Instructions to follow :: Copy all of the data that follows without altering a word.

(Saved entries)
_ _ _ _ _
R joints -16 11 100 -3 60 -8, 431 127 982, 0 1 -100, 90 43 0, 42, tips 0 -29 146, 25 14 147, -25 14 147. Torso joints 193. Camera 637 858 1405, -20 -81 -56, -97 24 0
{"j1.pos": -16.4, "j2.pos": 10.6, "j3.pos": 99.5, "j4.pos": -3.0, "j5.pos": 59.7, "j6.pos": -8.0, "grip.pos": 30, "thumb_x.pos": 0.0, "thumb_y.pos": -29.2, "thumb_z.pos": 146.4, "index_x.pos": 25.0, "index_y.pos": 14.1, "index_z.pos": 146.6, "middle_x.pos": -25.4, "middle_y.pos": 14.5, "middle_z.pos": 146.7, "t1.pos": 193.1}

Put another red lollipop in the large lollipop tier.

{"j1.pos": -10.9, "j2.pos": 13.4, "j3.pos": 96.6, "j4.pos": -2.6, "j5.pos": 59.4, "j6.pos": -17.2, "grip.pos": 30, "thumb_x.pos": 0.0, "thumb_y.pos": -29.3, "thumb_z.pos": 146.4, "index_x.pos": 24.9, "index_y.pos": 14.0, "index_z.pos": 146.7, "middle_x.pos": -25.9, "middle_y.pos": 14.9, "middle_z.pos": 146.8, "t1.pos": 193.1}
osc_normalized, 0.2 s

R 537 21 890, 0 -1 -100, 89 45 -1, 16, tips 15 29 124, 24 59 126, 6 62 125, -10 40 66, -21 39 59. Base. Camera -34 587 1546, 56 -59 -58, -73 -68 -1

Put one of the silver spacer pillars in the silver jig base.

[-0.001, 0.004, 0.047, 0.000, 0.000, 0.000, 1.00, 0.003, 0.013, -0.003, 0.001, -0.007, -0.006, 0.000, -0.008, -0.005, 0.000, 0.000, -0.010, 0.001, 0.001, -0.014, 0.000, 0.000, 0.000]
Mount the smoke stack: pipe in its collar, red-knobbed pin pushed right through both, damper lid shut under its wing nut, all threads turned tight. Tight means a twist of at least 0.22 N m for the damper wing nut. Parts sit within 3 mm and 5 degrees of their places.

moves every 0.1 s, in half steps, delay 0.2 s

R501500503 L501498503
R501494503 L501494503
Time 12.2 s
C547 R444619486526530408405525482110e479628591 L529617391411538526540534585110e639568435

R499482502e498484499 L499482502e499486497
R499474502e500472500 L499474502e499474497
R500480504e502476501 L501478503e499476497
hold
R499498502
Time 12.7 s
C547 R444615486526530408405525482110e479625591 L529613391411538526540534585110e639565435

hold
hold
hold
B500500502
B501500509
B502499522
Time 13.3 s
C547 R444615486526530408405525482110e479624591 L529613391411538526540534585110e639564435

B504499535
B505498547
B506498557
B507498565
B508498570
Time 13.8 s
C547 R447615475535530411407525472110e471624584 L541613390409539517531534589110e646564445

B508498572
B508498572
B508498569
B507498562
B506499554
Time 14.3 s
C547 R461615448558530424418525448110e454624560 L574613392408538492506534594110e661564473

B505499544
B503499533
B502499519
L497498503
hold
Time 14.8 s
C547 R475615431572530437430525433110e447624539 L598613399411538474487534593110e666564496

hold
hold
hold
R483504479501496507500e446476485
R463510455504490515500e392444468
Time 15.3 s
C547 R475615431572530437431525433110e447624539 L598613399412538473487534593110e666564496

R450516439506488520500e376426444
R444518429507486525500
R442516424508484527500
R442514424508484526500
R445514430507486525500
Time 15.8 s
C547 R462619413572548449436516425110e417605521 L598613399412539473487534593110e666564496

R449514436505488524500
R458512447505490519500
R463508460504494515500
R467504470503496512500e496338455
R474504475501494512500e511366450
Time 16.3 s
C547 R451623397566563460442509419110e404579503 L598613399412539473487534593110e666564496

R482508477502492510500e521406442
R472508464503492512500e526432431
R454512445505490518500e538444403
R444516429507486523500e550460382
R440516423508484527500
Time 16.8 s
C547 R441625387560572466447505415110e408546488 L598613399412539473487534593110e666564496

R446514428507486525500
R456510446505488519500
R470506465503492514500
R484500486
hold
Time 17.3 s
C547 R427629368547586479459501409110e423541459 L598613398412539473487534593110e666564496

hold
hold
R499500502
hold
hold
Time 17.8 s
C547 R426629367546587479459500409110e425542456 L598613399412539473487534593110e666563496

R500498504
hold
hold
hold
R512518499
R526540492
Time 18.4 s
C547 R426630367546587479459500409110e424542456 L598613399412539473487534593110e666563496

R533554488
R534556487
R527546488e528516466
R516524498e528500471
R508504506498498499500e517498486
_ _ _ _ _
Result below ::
R joints -16 11 100 -3 60 -8, 431 127 982, 0 1 -100, 90 43 0, 42, tips 0 -29 146, 25 14 147, -25 14 147. Torso joints 193. Camera 637 858 1405, -20 -81 -56, -97 24 0
{"j1.pos": -16.4, "j2.pos": 10.6, "j3.pos": 99.5, "j4.pos": -3.0, "j5.pos": 59.7, "j6.pos": -8.0, "grip.pos": 30, "thumb_x.pos": 0.0, "thumb_y.pos": -29.2, "thumb_z.pos": 146.4, "index_x.pos": 25.0, "index_y.pos": 14.1, "index_z.pos": 146.6, "middle_x.pos": -25.4, "middle_y.pos": 14.5, "middle_z.pos": 146.7, "t1.pos": 193.1}

Put another red lollipop in the large lollipop tier.

{"j1.pos": -10.9, "j2.pos": 13.4, "j3.pos": 96.6, "j4.pos": -2.6, "j5.pos": 59.4, "j6.pos": -17.2, "grip.pos": 30, "thumb_x.pos": 0.0, "thumb_y.pos": -29.3, "thumb_z.pos": 146.4, "index_x.pos": 24.9, "index_y.pos": 14.0, "index_z.pos": 146.7, "middle_x.pos": -25.9, "middle_y.pos": 14.9, "middle_z.pos": 146.8, "t1.pos": 193.1}
osc_normalized, 0.2 s

R 537 21 890, 0 -1 -100, 89 45 -1, 16, tips 15 29 124, 24 59 126, 6 62 125, -10 40 66, -21 39 59. Base. Camera -34 587 1546, 56 -59 -58, -73 -68 -1

Put one of the silver spacer pillars in the silver jig base.

[-0.001, 0.004, 0.047, 0.000, 0.000, 0.000, 1.00, 0.003, 0.013, -0.003, 0.001, -0.007, -0.006, 0.000, -0.008, -0.005, 0.000, 0.000, -0.010, 0.001, 0.001, -0.014, 0.000, 0.000, 0.000]
Mount the smoke stack: pipe in its collar, red-knobbed pin pushed right through both, damper lid shut under its wing nut, all threads turned tight. Tight means a twist of at least 0.22 N m for the damper wing nut. Parts sit within 3 mm and 5 degrees of their places.

moves every 0.1 s, in half steps, delay 0.2 s

R501500503 L501498503
R501494503 L501494503
Time 12.2 s
C547 R444619486526530408405525482110e479628591 L529617391411538526540534585110e639568435

R499482502e498484499 L499482502e499486497
R499474502e500472500 L499474502e499474497
R500480504e502476501 L501478503e499476497
hold
R499498502
Time 12.7 s
C547 R444615486526530408405525482110e479625591 L529613391411538526540534585110e639565435

hold
hold
hold
B500500502
B501500509
B502499522
Time 13.3 s
C547 R444615486526530408405525482110e479624591 L529613391411538526540534585110e639564435

B504499535
B505498547
B506498557
B507498565
B508498570
Time 13.8 s
C547 R447615475535530411407525472110e471624584 L541613390409539517531534589110e646564445

B508498572
B508498572
B508498569
B507498562
B506499554
Time 14.3 s
C547 R461615448558530424418525448110e454624560 L574613392408538492506534594110e661564473

B505499544
B503499533
B502499519
L497498503
hold
Time 14.8 s
C547 R475615431572530437430525433110e447624539 L598613399411538474487534593110e666564496

hold
hold
hold
R483504479501496507500e446476485
R463510455504490515500e392444468
Time 15.3 s
C547 R475615431572530437431525433110e447624539 L598613399412538473487534593110e666564496

R450516439506488520500e376426444
R444518429507486525500
R442516424508484527500
R442514424508484526500
R445514430507486525500
Time 15.8 s
C547 R462619413572548449436516425110e417605521 L598613399412539473487534593110e666564496

R449514436505488524500
R458512447505490519500
R463508460504494515500
R467504470503496512500e496338455
R474504475501494512500e511366450
Time 16.3 s
C547 R451623397566563460442509419110e404579503 L598613399412539473487534593110e666564496

R482508477502492510500e521406442
R472508464503492512500e526432431
R454512445505490518500e538444403
R444516429507486523500e550460382
R440516423508484527500
Time 16.8 s
C547 R441625387560572466447505415110e408546488 L598613399412539473487534593110e666564496

R446514428507486525500
R456510446505488519500
R470506465503492514500
R484500486
hold
Time 17.3 s
C547 R427629368547586479459501409110e423541459 L598613398412539473487534593110e666564496

hold
hold
R499500502
hold
hold
Time 17.8 s
C547 R426629367546587479459500409110e425542456 L598613399412539473487534593110e666563496

R500498504
hold
hold
hold
R512518499
R526540492
Time 18.4 s
C547 R426630367546587479459500409110e424542456 L598613399412539473487534593110e666563496

R533554488
R534556487
R527546488e528516466
R516524498e528500471
R508504506498498499500e517498486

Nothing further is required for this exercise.